WASM was introduced in 2015 as a new web-based binary format, providing programs written in JavaScript, C, C++, etc. a compilation target for running on the web. WASM has been supported by Chrome, Safari, Firefox, and Edge since 2017, and is supported by 90% of devices worldwide.

Performance

WASM backend leverages the XNNPACK library for optimized implementation of neural network operators.

Versus JavaScript: WASM binaries are generally much faster than JavaScript bundles for browsers to load, parse, and execute. JavaScript is dynamically typed and garbage collected, which can cause slowdowns at runtime.

Versus WebGL: WebGL is faster than WASM for most models, but for tiny models WASM can outperform WebGL due to the fixed overhead costs of executing WebGL shaders. The “When should I use WASM” section below discusses heuristics for making this decision.

Portability and Stability

WASM has portable 32-bit float arithmetic, offering precision parity across all devices. WebGL, on the other hand, is hardware-specific and different devices can have varying precision (e.g. fallback to 16-bit floats on iOS devices).

Like WebGL, WASM is officially supported by all major browsers. Unlike WebGL, WASM can run in Node.js, and be used server-side without any need to compile native libraries.

When should I use WASM?

Model size and computational demand

In general, WASM is a good choice when models are smaller or you care about lower-end devices that lack WebGL support (OES_texture_float extension) or have less powerful GPUs. The chart below shows inference times (as of TensorFlow.js 1.5.2) in Chrome on a 2018 MacBook Pro for 5 of our officially supported models across the WebGL, WASM, and CPU backends:

Smaller models

Model WebGL WASM CPU Memory
BlazeFace 22.5 ms 15.6 ms 315.2 ms .4 MB
FaceMesh 19.3 ms 19.2 ms 335 ms 2.8 MB

Larger models

Model WebGL WASM CPU Memory
PoseNet 42.5 ms 173.9 ms 1514.7 ms 4.5 MB
BodyPix 77 ms 188.4 ms 2683 ms 4.6 MB
MobileNet v2 37 ms 94 ms 923.6 ms 13 MB

The table above shows that WASM is 10-30x faster than the plain JS CPU backend across models, and competitive with WebGL for smaller models like BlazeFace, which is lightweight (400KB), yet has a decent number of ops (~140). Given that WebGL programs have a fixed overhead cost per op execution, this explains why models like BlazeFace are faster on WASM.

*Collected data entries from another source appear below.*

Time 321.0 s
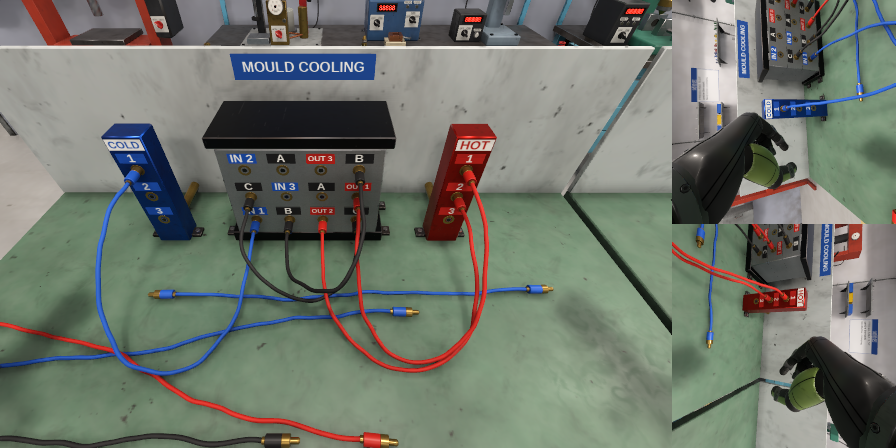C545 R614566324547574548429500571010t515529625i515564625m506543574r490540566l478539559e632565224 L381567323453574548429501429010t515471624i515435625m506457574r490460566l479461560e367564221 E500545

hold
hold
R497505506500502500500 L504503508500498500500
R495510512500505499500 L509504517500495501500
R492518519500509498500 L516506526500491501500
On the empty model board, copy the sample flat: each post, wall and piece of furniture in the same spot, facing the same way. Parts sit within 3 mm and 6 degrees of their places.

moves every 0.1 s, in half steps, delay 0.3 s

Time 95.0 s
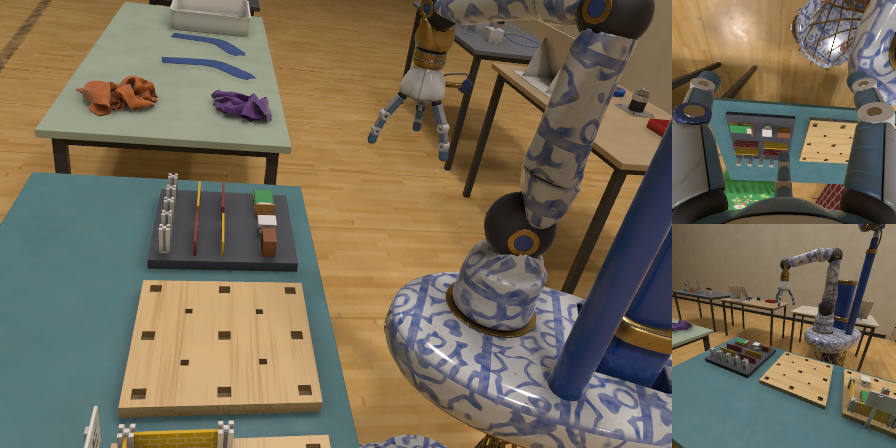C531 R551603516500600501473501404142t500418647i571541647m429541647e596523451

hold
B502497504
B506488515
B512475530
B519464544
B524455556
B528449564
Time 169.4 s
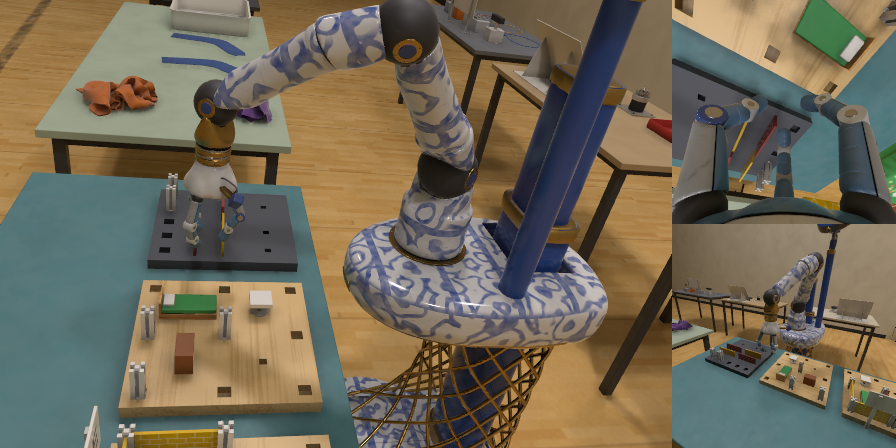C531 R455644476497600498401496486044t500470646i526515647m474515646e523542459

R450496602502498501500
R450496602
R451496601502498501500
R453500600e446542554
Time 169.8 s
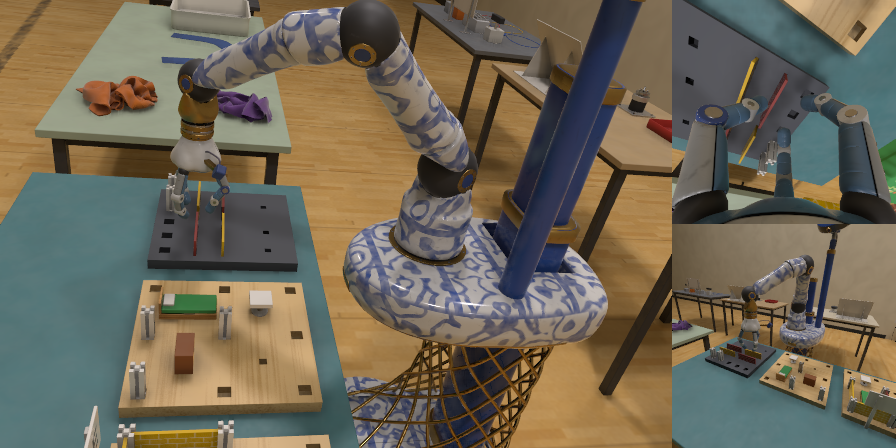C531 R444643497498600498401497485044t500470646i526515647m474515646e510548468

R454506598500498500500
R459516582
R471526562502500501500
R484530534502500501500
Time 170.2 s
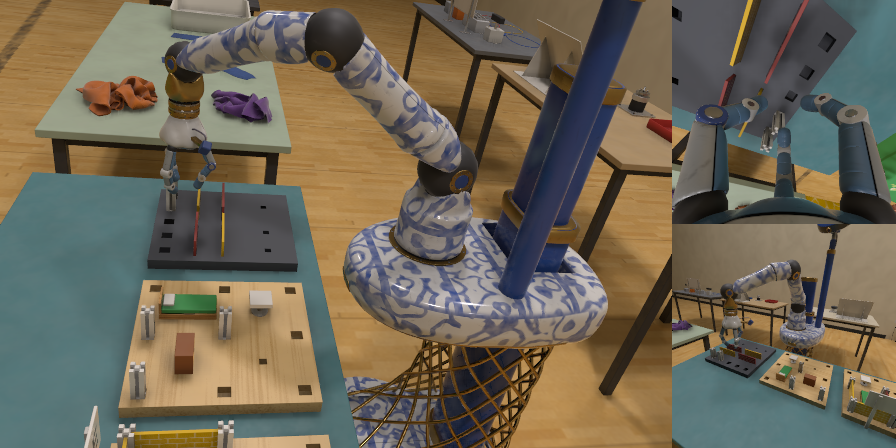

These results will vary depending on your device. The best way to determine whether WASM is right for your application is to test it on our different backends.

Inference vs Training

To address the primary use-case for deployment of pre-trained models, the WASM backend development will prioritize inference over training support. See an up-to-date list of supported ops in WASM and let us know if your model has an unsupported op. For training models, we recommend using the Node (TensorFlow C++) backend or the WebGL backend.

CPU backend

The CPU backend, 'cpu', is the least performant backend, however it is the simplest. Operations are all implemented in vanilla JavaScript, which makes them less parallelizable. They also block the UI thread.

This backend can be very useful for testing, or on devices where WebGL is unavailable.

Flags

TensorFlow.js has a set of environment flags that are automatically evaluated and determine the best configuration in the current platform. These flags are mostly internal, but a few global flags can be controlled with public API.

  • tf.enableProdMode(): enables production mode, which will remove model validation, NaN checks, and other correctness checks in favor of performance.
  • tf.enableDebugMode(): enables debug mode, which will log to the console every operation that is executed, as well as runtime performance information like memory footprint and total kernel execution time. Note that this will greatly slow down your application, do not use this in production.